Dr Paul Hutchison, who speaks for the National Party about something or other in the House of Representatives, has asked several questions of the Minister of Health about the consumption of l'absinthe by les jeunes. It seems he is worried that the young folk might be drinking it as a substitute for party pills (incidentally, at Auckland University Orientation Week, the men from ACT on Campus were selling party pills for one Dollar each; the side-effects included waking up later with an ACT Party membership, which at least is marginally less unpleasant than waking up with an ACT Party member).
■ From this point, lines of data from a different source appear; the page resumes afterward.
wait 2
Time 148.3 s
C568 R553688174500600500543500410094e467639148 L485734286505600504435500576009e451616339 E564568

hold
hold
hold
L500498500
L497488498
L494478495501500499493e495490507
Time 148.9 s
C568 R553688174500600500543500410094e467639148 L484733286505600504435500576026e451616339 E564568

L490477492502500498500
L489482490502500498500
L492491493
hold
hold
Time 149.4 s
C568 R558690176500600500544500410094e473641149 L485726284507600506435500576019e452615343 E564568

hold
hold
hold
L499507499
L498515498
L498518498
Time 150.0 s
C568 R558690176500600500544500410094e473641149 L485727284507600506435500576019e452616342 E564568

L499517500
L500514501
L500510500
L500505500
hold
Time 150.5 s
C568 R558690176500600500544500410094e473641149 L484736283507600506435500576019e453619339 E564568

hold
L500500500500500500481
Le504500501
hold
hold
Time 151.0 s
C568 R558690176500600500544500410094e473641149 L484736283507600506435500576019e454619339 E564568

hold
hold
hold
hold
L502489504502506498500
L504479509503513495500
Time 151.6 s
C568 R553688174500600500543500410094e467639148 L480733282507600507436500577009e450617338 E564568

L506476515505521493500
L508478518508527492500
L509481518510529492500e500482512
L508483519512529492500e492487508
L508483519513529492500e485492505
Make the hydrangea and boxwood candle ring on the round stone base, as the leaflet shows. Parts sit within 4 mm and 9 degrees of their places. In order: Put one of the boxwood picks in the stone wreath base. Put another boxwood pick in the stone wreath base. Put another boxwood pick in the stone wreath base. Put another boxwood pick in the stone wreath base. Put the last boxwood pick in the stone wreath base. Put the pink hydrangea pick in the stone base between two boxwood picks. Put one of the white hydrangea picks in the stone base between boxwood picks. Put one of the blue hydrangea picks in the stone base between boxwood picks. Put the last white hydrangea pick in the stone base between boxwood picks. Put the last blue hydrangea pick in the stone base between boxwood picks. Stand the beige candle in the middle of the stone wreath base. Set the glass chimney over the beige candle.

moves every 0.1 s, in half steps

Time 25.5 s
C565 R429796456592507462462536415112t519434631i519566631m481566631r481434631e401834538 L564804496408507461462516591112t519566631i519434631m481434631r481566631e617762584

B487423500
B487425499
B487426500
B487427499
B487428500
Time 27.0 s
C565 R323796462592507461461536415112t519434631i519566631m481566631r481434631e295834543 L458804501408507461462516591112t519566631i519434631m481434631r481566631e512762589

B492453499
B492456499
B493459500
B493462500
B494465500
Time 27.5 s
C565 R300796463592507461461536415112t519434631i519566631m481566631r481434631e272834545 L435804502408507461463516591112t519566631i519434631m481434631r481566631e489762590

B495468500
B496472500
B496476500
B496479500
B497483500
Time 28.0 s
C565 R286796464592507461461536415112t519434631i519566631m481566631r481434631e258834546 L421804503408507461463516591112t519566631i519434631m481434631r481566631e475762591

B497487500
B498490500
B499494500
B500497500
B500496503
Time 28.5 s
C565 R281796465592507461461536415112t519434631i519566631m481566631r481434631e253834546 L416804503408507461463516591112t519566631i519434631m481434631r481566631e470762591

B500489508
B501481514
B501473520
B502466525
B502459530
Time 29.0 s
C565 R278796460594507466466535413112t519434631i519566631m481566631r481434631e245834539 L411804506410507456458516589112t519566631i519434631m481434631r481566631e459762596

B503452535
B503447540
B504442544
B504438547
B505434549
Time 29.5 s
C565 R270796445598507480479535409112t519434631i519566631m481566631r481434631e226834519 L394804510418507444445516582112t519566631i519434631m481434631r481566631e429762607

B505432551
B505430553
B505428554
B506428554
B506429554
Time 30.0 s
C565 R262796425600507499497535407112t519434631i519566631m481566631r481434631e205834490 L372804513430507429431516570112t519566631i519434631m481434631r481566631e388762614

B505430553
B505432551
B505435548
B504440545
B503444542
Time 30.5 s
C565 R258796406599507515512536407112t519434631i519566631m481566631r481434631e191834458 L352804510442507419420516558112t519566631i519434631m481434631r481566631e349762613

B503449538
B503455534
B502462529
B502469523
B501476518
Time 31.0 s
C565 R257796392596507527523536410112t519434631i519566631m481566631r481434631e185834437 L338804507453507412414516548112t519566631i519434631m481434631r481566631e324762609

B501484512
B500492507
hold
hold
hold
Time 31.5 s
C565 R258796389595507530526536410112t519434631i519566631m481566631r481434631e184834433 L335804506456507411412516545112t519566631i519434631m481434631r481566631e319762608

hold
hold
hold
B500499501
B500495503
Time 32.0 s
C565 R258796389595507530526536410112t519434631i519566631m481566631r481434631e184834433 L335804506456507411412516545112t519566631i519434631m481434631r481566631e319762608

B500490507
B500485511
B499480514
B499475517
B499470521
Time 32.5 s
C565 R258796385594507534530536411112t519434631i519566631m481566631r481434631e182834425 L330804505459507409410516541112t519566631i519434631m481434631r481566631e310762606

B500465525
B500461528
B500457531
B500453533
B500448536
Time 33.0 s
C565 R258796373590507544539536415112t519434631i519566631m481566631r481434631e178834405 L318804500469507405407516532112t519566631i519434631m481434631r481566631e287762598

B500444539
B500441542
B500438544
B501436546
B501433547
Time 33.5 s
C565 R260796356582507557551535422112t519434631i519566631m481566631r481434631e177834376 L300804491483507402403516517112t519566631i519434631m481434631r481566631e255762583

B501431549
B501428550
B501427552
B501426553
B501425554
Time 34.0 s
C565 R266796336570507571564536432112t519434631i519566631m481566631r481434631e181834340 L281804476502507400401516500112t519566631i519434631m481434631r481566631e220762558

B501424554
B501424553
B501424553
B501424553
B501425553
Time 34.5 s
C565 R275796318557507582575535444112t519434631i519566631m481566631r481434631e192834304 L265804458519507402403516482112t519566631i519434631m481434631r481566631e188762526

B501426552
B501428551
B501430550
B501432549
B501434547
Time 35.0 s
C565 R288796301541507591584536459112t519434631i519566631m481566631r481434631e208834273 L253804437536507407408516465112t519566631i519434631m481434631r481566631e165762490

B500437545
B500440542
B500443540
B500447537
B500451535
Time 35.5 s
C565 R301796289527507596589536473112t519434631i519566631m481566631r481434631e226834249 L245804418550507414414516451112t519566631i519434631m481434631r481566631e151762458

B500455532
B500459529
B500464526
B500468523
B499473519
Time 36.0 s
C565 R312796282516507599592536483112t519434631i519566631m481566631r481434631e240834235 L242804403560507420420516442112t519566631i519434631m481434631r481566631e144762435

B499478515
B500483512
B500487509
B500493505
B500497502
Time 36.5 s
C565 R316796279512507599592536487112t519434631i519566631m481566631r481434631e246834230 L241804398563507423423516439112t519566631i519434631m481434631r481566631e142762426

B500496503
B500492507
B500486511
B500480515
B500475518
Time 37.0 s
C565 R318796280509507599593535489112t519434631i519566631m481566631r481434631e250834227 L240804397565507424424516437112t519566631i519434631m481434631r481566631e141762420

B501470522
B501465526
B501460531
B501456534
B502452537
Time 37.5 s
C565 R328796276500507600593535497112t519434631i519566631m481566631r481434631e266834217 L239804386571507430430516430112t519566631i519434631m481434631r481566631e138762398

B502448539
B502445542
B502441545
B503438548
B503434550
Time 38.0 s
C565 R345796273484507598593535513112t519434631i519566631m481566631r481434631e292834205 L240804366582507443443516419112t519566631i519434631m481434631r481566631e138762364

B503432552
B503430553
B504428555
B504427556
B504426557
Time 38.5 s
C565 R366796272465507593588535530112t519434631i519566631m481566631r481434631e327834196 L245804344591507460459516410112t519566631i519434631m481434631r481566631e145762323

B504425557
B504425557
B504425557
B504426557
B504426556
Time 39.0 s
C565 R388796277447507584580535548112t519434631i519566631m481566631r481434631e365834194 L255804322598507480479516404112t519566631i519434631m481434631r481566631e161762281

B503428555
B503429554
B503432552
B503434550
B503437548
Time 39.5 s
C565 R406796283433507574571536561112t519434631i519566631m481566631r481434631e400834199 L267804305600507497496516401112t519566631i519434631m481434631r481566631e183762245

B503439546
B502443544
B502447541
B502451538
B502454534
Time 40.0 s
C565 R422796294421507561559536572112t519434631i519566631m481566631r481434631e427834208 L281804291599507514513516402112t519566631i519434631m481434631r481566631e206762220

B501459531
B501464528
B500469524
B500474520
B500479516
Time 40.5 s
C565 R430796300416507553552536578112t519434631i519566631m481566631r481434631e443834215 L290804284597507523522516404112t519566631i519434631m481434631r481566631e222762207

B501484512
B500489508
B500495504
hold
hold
Dr Hutchison's particular concern is that victuallers might be making RTDs (the favoured tipple of sixteen year-old girls) with l'absinthe, a chilling thought for all those who appreciate their drink. Rather than ask a sixteen year-old girl, he wastes Government time asking the Minister Questions like this one "Is he aware of any drinks on the market that contain Absinthe; if so what is the Absinthe content?" To which the obvious answer would be "Yes, Absinthe contains Absinthe; the Absinthe content of a bottle of Absinthe is one hundred percent."Dr Hutchison has further questions, such as "Further to the reply to question for written answer 01791 (2008), is he concerned that people could develop unwanted side effects by drinking Absinthe; if not, why not?" To which the obvious answer would be "Taken in immoderation, Absinthe has the same unwanted side effects as any alcoholic drink; these include, but are not limited to: singing Come on Eileen, attempting Borat impersonations and falling over.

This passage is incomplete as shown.